It could be difficult (okay, next to impossible) to stop using credit cards completely since they’re commonly used for things like booking or holding flights, making online purchases and more. But making a commitment to reduce credit card utilization could help you cut spending and reduce the amount of money that’s only going toward interest on those cards.

A credit card is a convenient way to pay — if you can keep your balance at zero. But if you can’t afford to erase the balance each month with a full payment, the interest can start piling up.

And though many credit cards make limited-time “no interest” offers, it’s good to review the terms in detail.

For instance, some cards may have terms where if consumers don’t pay off the entire balance by the end of the promotional period, they may be charged all of the interest accrued since the date of purchase.

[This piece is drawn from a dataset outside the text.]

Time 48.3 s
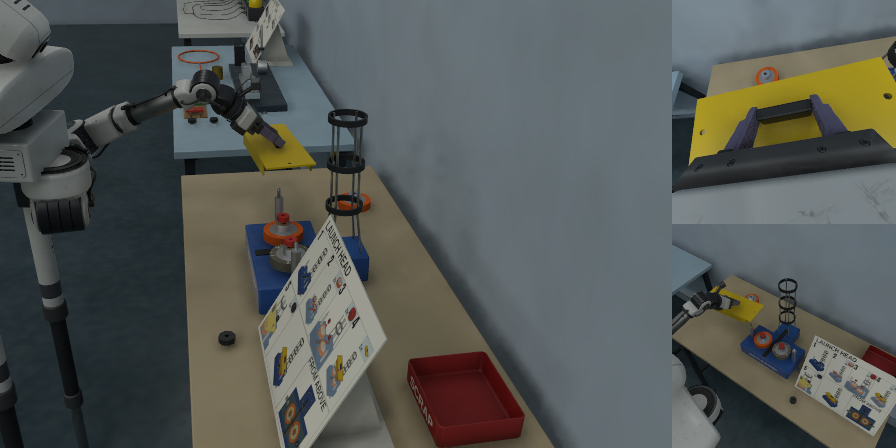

To better the chances of staying in check, some options may be to consider recording all credit card purchases with a budgeting app or pen and paper and to try and face the costs in real-time, instead of weeks later when the bill arrives.


Seeing progress is inspiring for many people. Think about how good you feel when you lose a little weight from dieting or gain some muscle from working out. Even small wins can be motivating.

How does that apply to downsize your debt?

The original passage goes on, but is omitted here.